Table 1_Integrative biochar and melatonin application mitigates lead toxicity in rice by modulating antioxidant activities and iron plaque formation and downregulating the expression of metal uptake genes.docx

Lead (Pb) is a common toxic metal that causes severe health and environmental problems. However, the defensive role and underlying mechanism of combined biochar (BC) and melatonin (MT) against Pb stress are still unclear.
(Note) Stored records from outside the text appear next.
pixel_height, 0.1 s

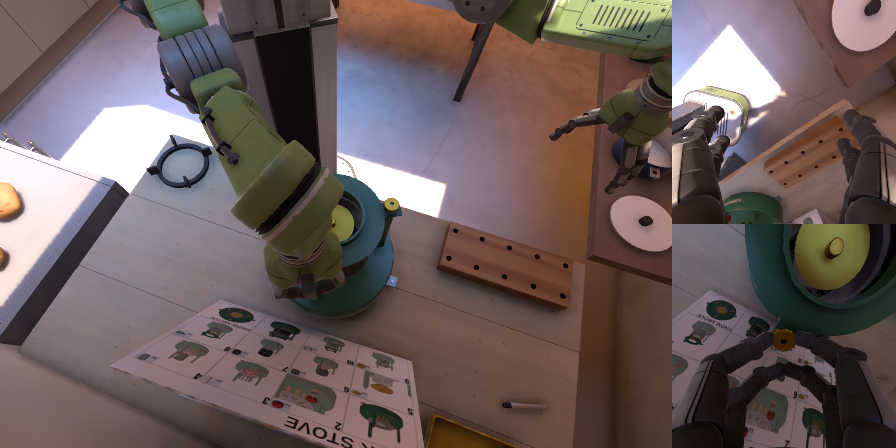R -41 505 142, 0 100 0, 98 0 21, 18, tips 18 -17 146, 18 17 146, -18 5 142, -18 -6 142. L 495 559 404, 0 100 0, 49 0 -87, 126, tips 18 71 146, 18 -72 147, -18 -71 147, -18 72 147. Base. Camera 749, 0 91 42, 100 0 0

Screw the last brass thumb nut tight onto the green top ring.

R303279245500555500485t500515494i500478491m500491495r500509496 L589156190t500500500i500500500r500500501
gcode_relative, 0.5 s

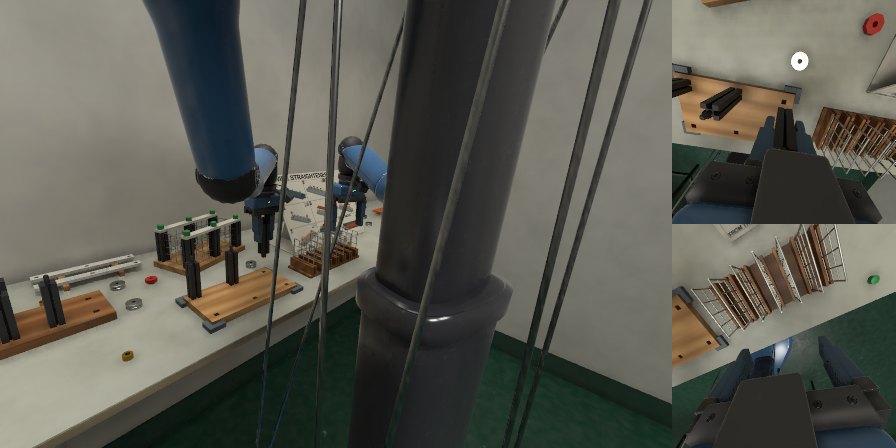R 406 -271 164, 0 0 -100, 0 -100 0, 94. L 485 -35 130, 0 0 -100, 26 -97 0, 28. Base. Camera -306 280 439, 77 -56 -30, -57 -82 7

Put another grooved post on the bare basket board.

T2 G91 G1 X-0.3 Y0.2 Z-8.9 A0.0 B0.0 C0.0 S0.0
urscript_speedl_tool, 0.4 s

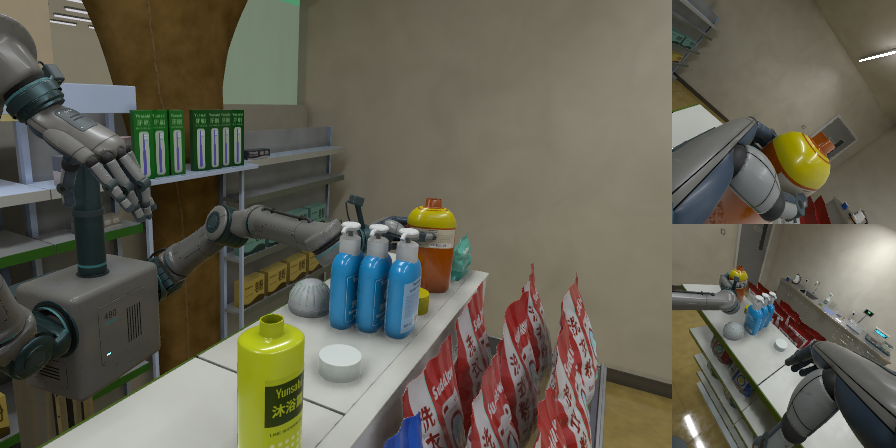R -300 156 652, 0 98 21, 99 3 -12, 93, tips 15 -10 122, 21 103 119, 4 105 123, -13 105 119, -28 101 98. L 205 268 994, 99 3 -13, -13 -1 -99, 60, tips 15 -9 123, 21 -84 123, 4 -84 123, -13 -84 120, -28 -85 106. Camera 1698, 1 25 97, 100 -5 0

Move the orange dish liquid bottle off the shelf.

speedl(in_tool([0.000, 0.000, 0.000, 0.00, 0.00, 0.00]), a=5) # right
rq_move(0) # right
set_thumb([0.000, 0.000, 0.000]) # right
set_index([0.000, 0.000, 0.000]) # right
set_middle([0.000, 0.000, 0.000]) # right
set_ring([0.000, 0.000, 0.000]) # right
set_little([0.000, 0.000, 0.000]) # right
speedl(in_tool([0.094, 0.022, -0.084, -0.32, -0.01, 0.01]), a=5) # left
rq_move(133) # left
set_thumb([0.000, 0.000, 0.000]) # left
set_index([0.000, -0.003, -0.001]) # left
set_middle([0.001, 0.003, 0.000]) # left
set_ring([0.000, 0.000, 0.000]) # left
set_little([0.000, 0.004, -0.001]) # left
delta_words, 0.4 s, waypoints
Therefore, to fill this gap, this study investigated the impacts of BC and MT on rice growing in Pb-polluted soil. This study included different treatments: control, Pb stress (300 mg kg−1), Pb stress (300 mg kg−1) + BC (2%), Pb stress (300 mg kg−1) + MT (30 µM), and Pb stress (300 mg kg−1) + BC (2%) + MT (30 µM). Pb reduced rice growth and yield by hindering photosynthetic pigments, relative water contents (RWCs), osmolyte synthesis, nutrient uptake, increase in oxidative markers, and Pb accumulation. Biochar and MT increased rice productivity by increasing chlorophyll synthesis, osmolytes, and nutrient uptake and decreasing Pb accumulation. The co-application of BC and MT decreased Pb accumulation in the roots (30.40%) and shoots (72.79%), the translocation factor (30.01%), the biological accumulation coefficient (20.17%), and the soil Pb concentration (59.02%). The co-application of BC and MT enhanced proline (39.65%), soluble protein (47.09%), ascorbate peroxidase (APX; 26.47%), catalase (CAT; 65.51%), peroxidase (POD; 89.56%), and superoxide dismutase (SOD; 65.53%) activities, which ensured better productivity. Additionally, the BC+MT application increased the expression of antioxidant defense genes (OsAPX, OsCAT, OsPOX, and OsSOD) and decreased the expression of metal transporter genes (OsHMA9 and OsNRAMP5), which protected the rice plants from damage caused by Pb toxicity. These results suggested that BC+MT could be a promising strategy to mitigate Pb toxicity and maintain sustainable and safer food production.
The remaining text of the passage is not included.